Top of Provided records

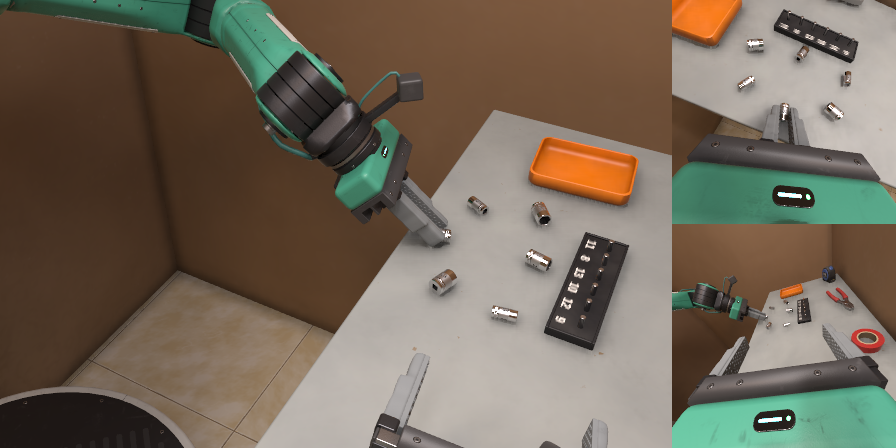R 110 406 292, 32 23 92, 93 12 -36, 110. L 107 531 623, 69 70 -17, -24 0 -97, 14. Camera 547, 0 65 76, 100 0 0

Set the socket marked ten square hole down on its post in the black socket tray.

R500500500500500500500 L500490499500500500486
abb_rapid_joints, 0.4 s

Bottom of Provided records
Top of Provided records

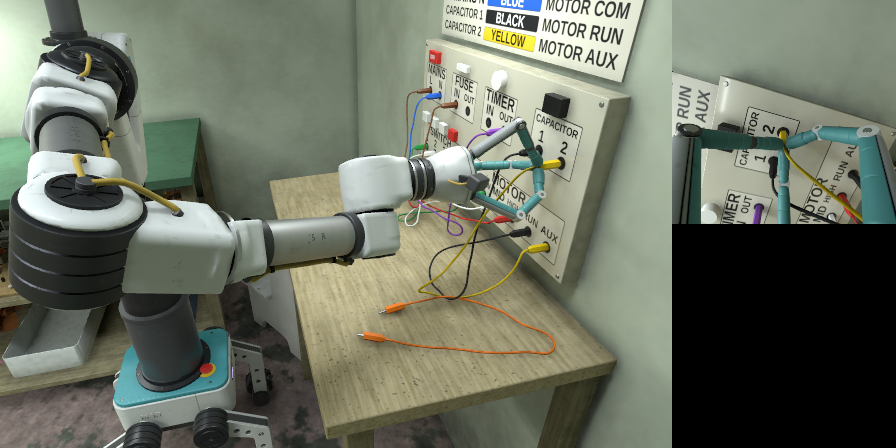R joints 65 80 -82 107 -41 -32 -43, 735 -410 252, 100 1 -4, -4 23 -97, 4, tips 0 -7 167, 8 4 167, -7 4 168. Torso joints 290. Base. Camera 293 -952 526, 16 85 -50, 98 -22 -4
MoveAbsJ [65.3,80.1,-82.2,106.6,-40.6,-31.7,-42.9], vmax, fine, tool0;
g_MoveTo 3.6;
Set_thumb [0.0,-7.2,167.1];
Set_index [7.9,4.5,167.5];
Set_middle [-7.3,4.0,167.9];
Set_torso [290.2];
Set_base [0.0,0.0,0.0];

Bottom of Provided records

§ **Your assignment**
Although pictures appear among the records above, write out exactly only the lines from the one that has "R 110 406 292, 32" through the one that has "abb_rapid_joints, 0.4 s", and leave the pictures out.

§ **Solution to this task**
R 110 406 292, 32 23 92, 93 12 -36, 110. L 107 531 623, 69 70 -17, -24 0 -97, 14. Camera 547, 0 65 76, 100 0 0

Set the socket marked ten square hole down on its post in the black socket tray.

R500500500500500500500 L500490499500500500486
abb_rapid_joints, 0.4 s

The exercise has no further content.